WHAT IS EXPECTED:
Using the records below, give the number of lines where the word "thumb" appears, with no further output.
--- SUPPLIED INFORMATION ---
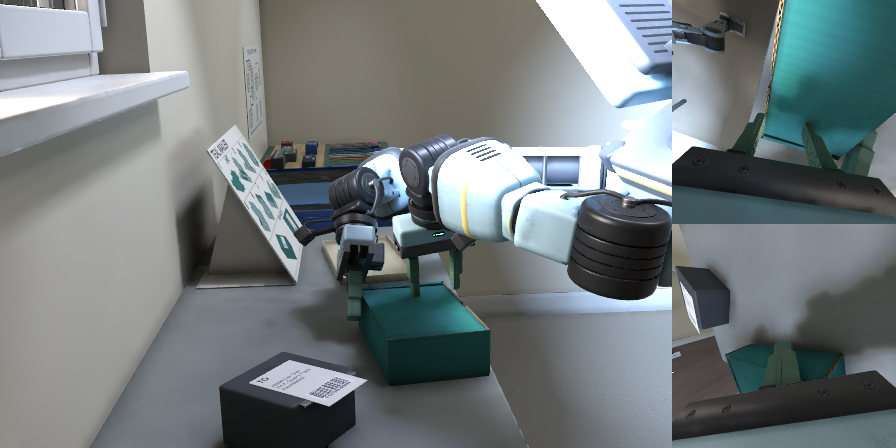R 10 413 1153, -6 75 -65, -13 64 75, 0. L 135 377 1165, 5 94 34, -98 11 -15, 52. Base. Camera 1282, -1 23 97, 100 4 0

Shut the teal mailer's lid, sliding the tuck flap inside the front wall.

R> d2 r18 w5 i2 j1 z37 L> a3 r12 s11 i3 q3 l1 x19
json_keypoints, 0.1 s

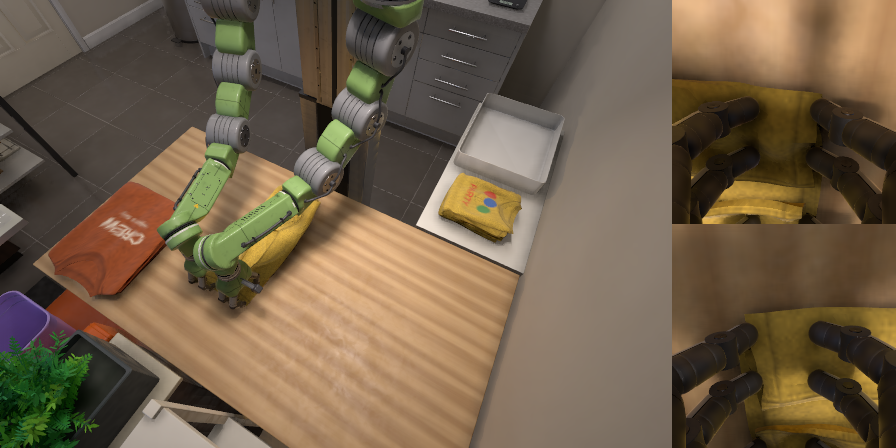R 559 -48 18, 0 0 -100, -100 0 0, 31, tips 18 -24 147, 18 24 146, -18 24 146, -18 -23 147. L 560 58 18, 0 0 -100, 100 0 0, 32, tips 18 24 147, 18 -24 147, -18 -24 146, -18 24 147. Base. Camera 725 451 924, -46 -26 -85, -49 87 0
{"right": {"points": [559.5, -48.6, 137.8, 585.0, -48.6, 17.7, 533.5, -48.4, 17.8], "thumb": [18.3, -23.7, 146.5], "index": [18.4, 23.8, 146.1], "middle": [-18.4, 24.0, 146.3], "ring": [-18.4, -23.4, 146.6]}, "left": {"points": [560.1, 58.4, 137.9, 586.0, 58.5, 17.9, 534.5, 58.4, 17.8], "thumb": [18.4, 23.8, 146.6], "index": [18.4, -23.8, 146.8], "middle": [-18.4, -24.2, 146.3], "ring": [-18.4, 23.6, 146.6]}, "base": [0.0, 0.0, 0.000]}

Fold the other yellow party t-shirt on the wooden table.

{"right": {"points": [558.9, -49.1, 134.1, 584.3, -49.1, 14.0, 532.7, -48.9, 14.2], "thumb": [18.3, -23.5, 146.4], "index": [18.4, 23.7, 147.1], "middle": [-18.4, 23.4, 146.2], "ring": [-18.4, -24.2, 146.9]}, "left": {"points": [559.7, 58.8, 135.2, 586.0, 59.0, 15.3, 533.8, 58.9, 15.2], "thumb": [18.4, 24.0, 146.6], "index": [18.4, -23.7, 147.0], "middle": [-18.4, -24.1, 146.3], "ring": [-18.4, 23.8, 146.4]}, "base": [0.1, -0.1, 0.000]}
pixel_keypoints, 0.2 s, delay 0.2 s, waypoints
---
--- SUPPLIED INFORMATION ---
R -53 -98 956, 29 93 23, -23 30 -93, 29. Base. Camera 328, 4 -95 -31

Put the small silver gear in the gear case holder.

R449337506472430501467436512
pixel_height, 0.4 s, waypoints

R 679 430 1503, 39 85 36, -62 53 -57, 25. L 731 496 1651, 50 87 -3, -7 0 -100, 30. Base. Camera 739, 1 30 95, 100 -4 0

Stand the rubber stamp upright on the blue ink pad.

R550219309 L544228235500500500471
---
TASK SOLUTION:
2